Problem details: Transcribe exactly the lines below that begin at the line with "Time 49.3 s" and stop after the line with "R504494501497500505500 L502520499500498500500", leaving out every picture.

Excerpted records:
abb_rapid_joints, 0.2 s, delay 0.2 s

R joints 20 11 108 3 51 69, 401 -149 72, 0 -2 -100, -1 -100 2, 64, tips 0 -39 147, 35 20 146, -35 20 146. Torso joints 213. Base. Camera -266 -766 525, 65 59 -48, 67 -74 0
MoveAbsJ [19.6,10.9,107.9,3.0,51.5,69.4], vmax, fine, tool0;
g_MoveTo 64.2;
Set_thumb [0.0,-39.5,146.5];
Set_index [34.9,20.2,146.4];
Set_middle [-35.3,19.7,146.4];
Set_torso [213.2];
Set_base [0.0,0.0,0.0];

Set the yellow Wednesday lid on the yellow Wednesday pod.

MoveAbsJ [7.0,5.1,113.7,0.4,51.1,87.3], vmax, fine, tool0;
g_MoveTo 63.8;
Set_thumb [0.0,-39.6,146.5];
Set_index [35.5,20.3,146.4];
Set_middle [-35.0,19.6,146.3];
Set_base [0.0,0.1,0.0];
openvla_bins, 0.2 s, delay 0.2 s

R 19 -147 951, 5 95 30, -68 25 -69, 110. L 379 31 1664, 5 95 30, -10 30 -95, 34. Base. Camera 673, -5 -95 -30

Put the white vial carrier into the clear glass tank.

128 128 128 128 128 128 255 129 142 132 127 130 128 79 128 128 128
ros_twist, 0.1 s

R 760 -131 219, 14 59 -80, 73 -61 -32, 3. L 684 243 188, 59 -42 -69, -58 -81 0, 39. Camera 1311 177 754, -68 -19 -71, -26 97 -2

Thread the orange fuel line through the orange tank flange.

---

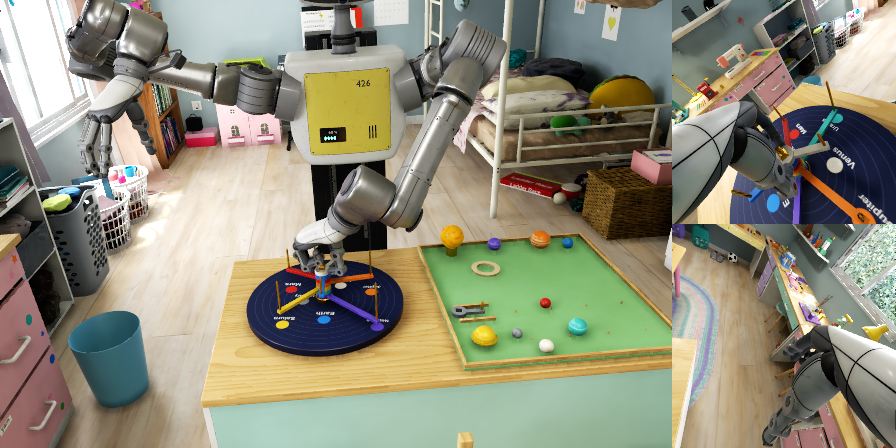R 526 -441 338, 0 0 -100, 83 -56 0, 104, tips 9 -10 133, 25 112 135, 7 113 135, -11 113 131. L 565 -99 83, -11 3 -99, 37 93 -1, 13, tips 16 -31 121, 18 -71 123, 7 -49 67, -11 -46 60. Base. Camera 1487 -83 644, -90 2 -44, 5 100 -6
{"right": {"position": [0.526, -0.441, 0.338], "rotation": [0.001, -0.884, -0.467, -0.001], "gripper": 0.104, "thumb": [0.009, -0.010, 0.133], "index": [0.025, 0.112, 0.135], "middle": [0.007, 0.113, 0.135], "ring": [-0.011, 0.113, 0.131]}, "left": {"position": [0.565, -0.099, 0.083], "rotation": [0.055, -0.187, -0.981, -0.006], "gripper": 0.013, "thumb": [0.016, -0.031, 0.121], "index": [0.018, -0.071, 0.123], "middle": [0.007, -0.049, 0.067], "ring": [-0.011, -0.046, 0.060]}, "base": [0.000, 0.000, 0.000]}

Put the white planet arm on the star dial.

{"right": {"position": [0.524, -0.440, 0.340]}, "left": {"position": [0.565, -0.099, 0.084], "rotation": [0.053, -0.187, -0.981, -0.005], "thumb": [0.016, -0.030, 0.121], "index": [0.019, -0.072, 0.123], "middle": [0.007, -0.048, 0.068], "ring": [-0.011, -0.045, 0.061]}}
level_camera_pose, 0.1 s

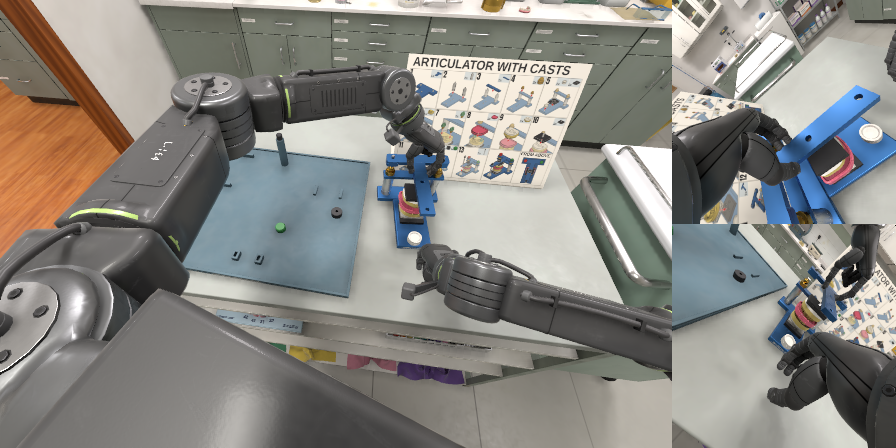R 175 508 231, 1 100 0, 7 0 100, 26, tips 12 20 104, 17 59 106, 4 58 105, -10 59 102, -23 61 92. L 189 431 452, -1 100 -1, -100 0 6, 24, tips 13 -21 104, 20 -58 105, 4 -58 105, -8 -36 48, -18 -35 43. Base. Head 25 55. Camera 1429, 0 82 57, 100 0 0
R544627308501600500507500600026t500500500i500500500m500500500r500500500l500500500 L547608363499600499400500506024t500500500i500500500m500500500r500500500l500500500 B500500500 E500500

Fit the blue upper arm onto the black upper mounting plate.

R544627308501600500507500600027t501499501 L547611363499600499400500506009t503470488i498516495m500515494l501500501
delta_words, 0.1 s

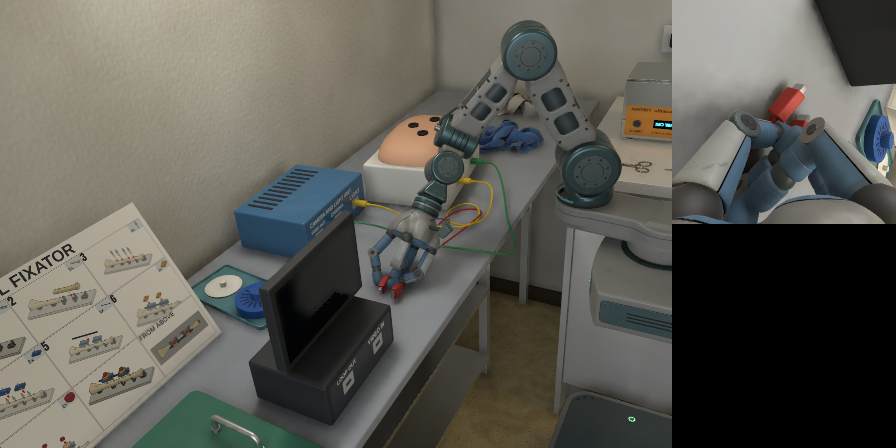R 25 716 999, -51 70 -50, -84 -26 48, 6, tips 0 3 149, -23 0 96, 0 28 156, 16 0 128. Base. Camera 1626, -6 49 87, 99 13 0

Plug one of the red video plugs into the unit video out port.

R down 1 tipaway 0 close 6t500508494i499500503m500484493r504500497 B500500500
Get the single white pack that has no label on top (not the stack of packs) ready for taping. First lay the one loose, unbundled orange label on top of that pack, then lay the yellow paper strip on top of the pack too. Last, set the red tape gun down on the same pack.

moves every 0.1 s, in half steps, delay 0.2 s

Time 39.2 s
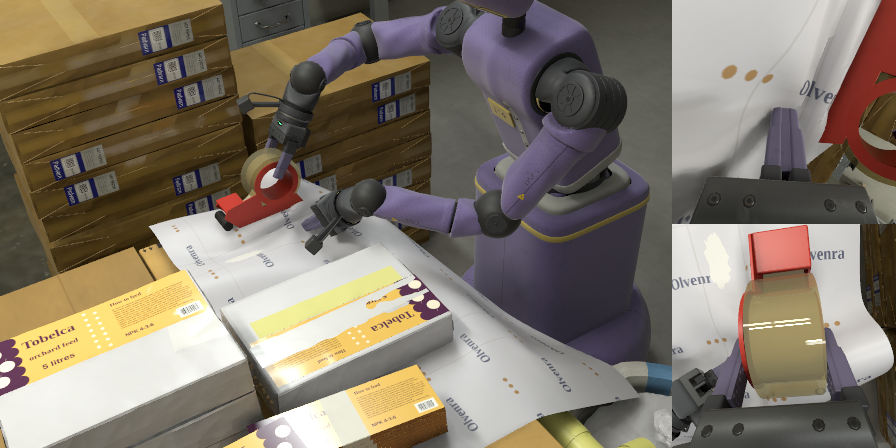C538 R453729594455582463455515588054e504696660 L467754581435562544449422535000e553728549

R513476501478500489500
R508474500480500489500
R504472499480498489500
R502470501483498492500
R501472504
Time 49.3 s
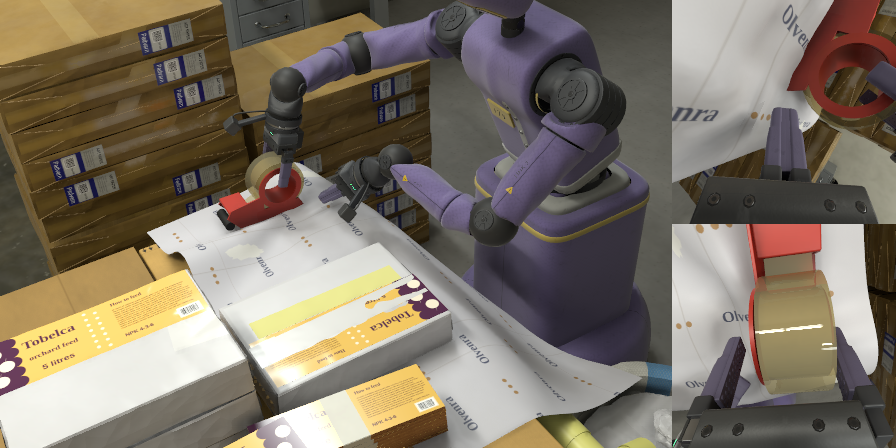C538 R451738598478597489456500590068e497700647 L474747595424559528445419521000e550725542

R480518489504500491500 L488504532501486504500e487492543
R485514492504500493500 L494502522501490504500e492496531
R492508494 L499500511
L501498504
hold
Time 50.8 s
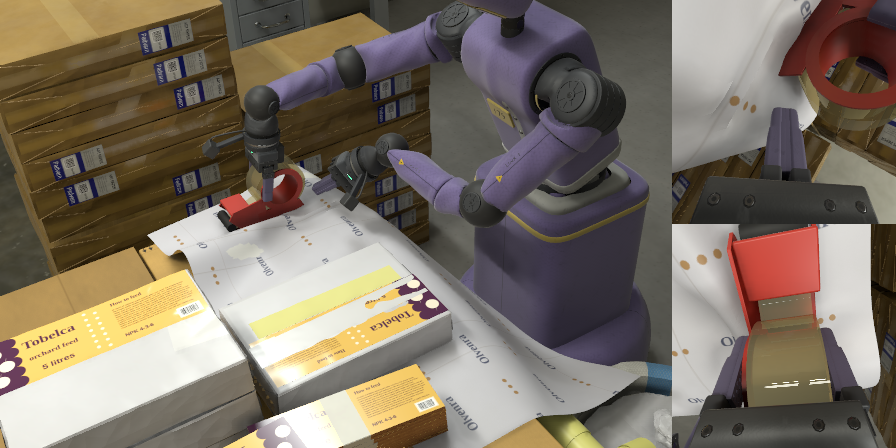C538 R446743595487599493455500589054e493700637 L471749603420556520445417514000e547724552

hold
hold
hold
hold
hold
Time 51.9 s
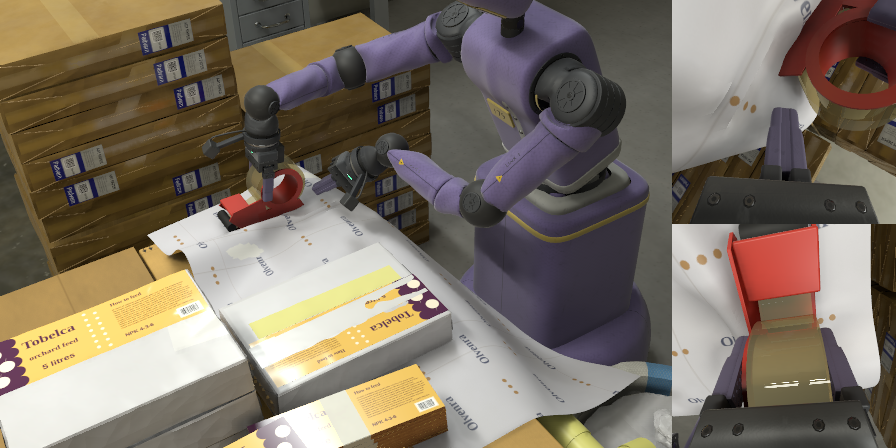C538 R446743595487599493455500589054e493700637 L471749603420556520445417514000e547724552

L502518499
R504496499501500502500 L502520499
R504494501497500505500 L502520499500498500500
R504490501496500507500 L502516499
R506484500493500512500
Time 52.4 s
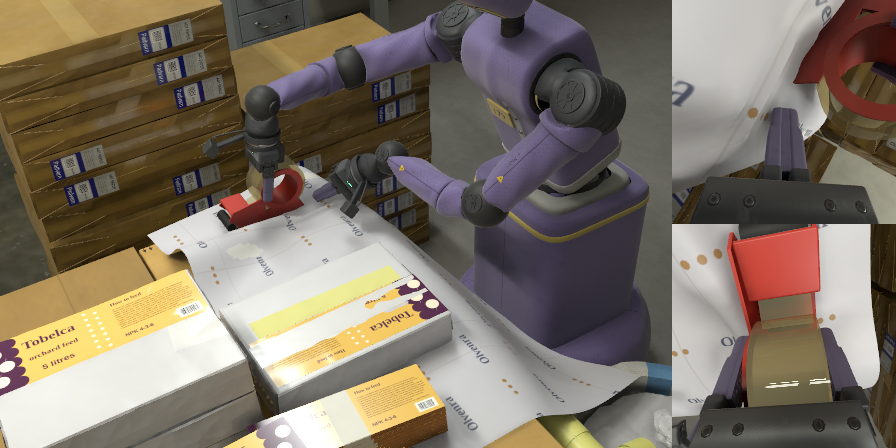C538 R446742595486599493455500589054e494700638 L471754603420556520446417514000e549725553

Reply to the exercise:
Time 49.3 s
C538 R451738598478597489456500590068e497700647 L474747595424559528445419521000e550725542

R480518489504500491500 L488504532501486504500e487492543
R485514492504500493500 L494502522501490504500e492496531
R492508494 L499500511
L501498504
hold
Time 50.8 s
C538 R446743595487599493455500589054e493700637 L471749603420556520445417514000e547724552

hold
hold
hold
hold
hold
Time 51.9 s
C538 R446743595487599493455500589054e493700637 L471749603420556520445417514000e547724552

L502518499
R504496499501500502500 L502520499
R504494501497500505500 L502520499500498500500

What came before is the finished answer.